Оказывается, он с ней давно, еще до нее, Нюры. Выходит, она, Нюра, вообще так, сбоку припеку… Не ей Шурка изменил. А присухе своей.
По ночам Нюра накрывалась с головой ватным одеялом. Щеки пылали, ровно Ульяна нахлестала их перед сном своей каменной ладонью.
«Облюбочки»…
Нюра сама не могла понять, что с ней происходит. Иногда ей хотелось забиться куда-нибудь в пустую раздевалку или подвал, повыть там по-бабьи, в голос. Она корила себя за то, что ничего не сделала («палец о палец не ударила»), чтобы вернуть Шуру. Хотя бы ради сыночка.
Но стоило ей только подумать о Шуре, не то что уж увидеть, как она тут же почти физически ощущала мартовский вечер, груду мокрого теса, пахнущего горечью, и Тоньку «шамаханскую», которая бежала к Шуре, расставив, руки, точь-в-точь пугало огородное. Задыхаясь, Нюра отбрасывала одеяло, затем снова натягивала его на мокрый висок. И потрясение женщины, крутой, ревнивой и в то же время отвергающей ревность как чувство недостойное, и боль за сына, который будет расти без отца, — все слилось вместе в коротеньком песенном слове «облюбочки». Это слово вспоминалось ею, как злая, со звоном, пощечина, от которой кружится голова и болит сердце.
Нюру определили разнорабочей. Она сшила себе новый, из мешковины, фартук и подушечки на плечи. Эти «генеральские погоны», как она их назвала-, она подкладывала под лом, на котором перетаскивала с кем-либо чугунные батареи водяного отопления. Теперь плечи не обдирались, болели меньше…
Первая же получка погрузила Нюру в раздумье. На руки ей выдали за полмесяца одну сотенную бумажку да шесть мятых десяток. Она тут же прикинула: половину — за ясли, десятку — за общежитие, восемнадцать рублей трамвай. А есть-то что?
— Знамо что. «Колун», — утешила ее Ульяна, откладывавшая деньги на очередной подарок Тише.

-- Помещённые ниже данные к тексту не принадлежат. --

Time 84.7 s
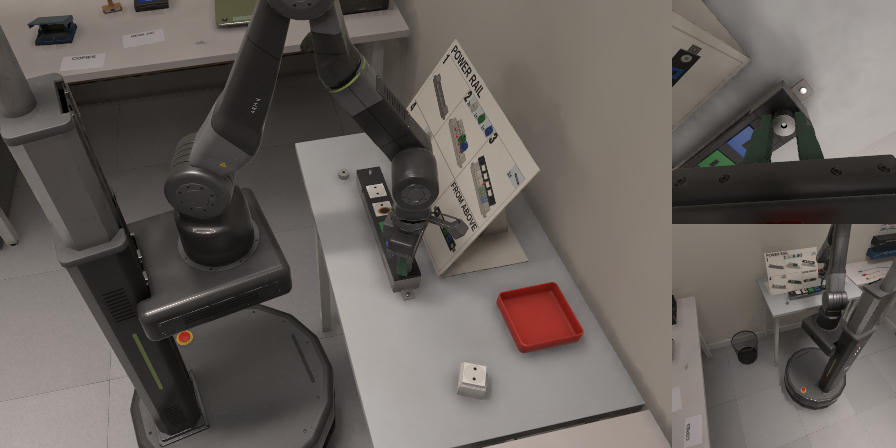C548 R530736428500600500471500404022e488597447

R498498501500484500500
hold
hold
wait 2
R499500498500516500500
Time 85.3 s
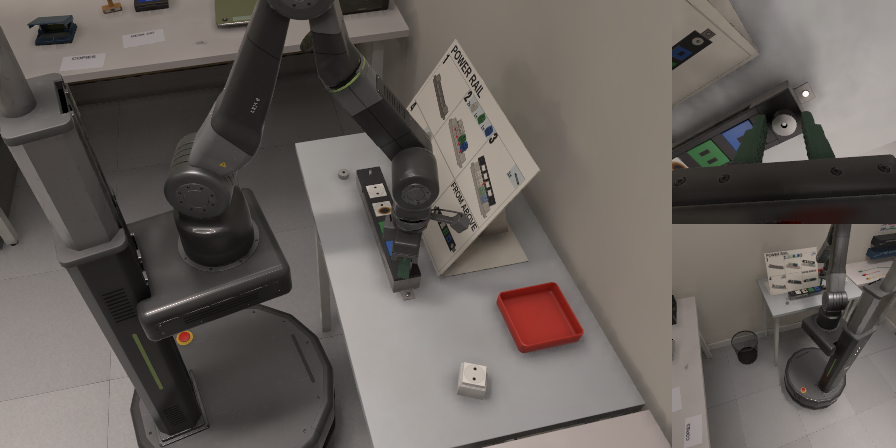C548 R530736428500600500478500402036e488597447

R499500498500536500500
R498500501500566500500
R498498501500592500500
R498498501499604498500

— «Колун»? — удивленно спросила Нюра.
Со времен войны привилось это словечко. В те треклятые деньки, бывало, накупалась килька, салака самых дешевых сортов. В огромной кастрюле на всю комнату варилась, картошка в мундире. Закипал чай-спаситель На завтрак, на обед, на ужин. Чай, чаек, чаище. Такая еда и называлась «колуном»…:
Еще терпим был «колун» затяжной, но куда хуже «смертельный» — за два-три дня до получки, когда даже на трамвай приходилось одалживать.
— «Колун», — упавшим голосом повторила Нюра, выслушав объяснения Ульяны. — Меня дите сосет…
Тетка Ульяна пообещала поговорить с Силантием.
Силантий несказанно удивился: — Куда ее пристроить? В подсобницы каменщика?! Утром щи лаптем хлебала, а к вечеру в подсобницы?!
Как-то во время обеденного перерыва Нюра уселась на бревно, жевала принесенный из дому хлеб с килькой. Невдалеке остановился зеленый вездеход в грязи по крылья. Кто-то окликнул ее голосом нетерпеливым и властным: — Эй, красавица! Подойди сюда! Оглохла, что ли?!